The Legitimacy of Art
Our Christian artist in our story (Mr. Audience-of-One) was actually questioning, and thereby displacing, the legitimacy of art itself. Special grace, our heavenly identity, completely swallows up or pushes out any and all “lesser” and completely natural things like creaturely creativity, entertainment, or enjoyment. And Christians have sometimes questioned the legitimacy of art in other—albeit similar—ways.

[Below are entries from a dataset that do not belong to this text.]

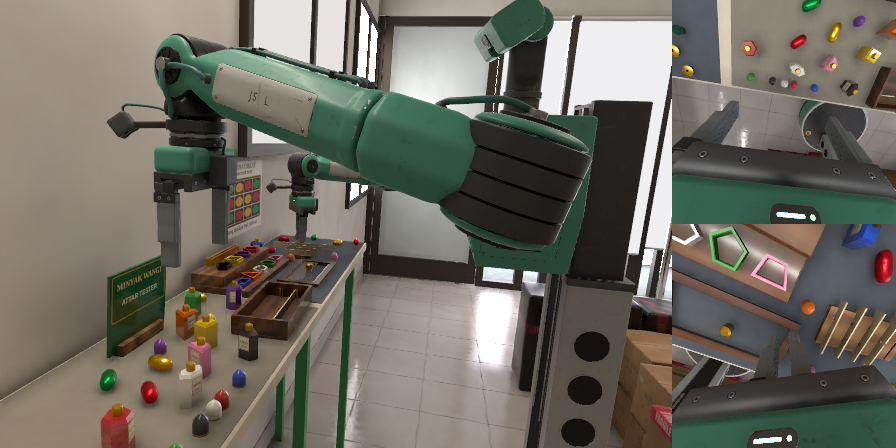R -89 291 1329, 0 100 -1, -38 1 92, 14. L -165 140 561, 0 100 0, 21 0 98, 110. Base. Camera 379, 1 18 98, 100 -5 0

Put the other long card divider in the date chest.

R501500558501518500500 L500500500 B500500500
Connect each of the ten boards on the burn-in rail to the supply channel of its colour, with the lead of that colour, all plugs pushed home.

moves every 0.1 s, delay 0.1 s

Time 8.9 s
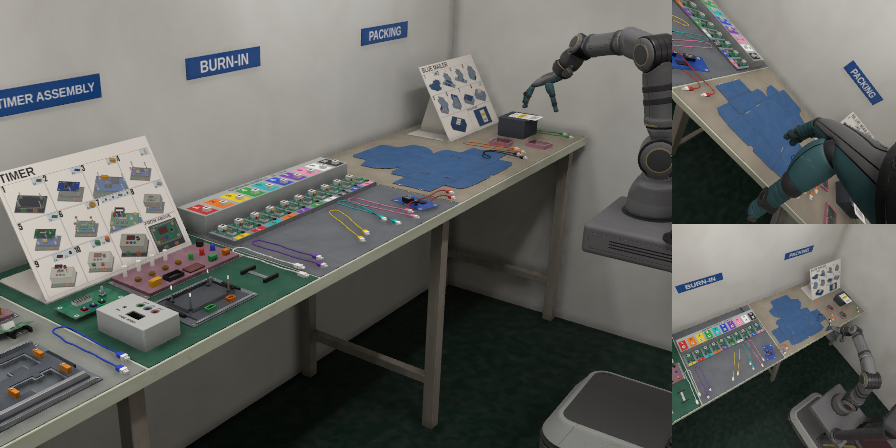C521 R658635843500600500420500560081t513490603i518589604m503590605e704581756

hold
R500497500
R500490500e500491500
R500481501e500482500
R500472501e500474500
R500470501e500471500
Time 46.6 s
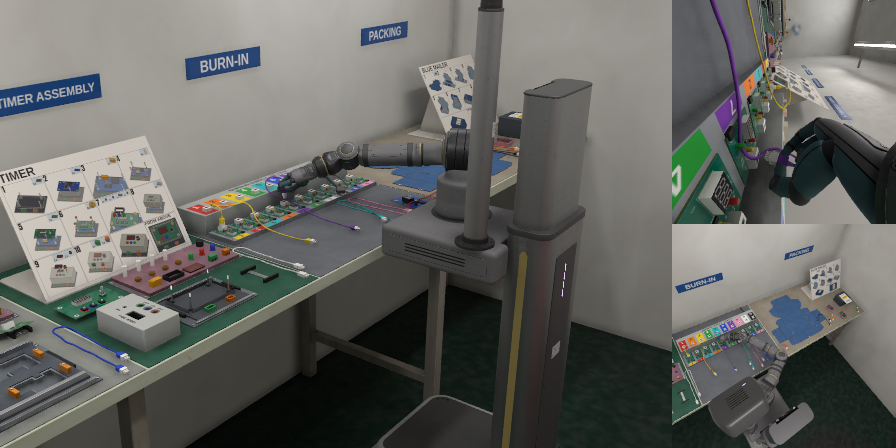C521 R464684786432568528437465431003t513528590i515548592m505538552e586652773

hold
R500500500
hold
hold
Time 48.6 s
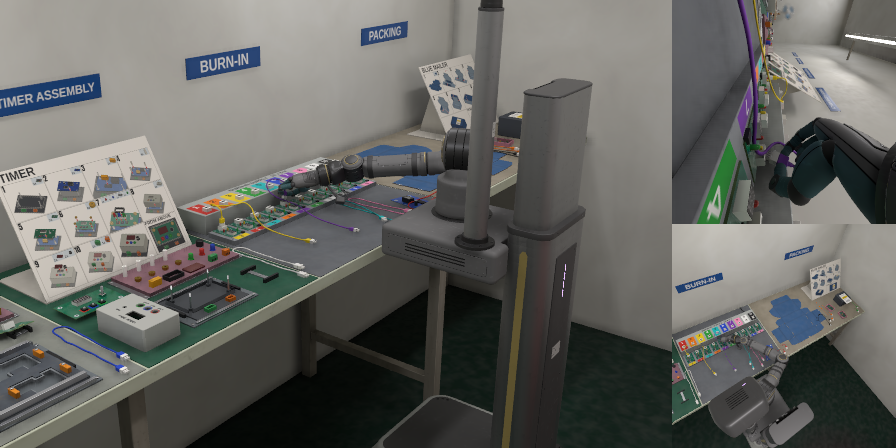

When I was 18, I met someone who told me that he thought fiction—things like Lewis’s Narnia or Tolkien’s Middle Earth—was immoral. I thought that very strange, but believe it or not there is a pedigree for this view in Christian history. Fiction, you see, involves lying: pretending a world exists other than the world God made. It dishonors God to imagine a world God hasn’t made. By extension, other kinds of art would be precluded, too: why paint a picture? Who are you, O Man, to think to improve upon God’s works, to presume to present your vain perceptions or imaginings as real?
It seems bizarre, but it actually raises a foundational question about the legitimacy of art. And here I wanted to write something insightful about art, but discovered to my dismay (I’m kidding) that Thaddeus Williams beat me to it in his wonderful book, REFLECT. The lengthy passage I’m about to quote is necessary, so please don’t skip it.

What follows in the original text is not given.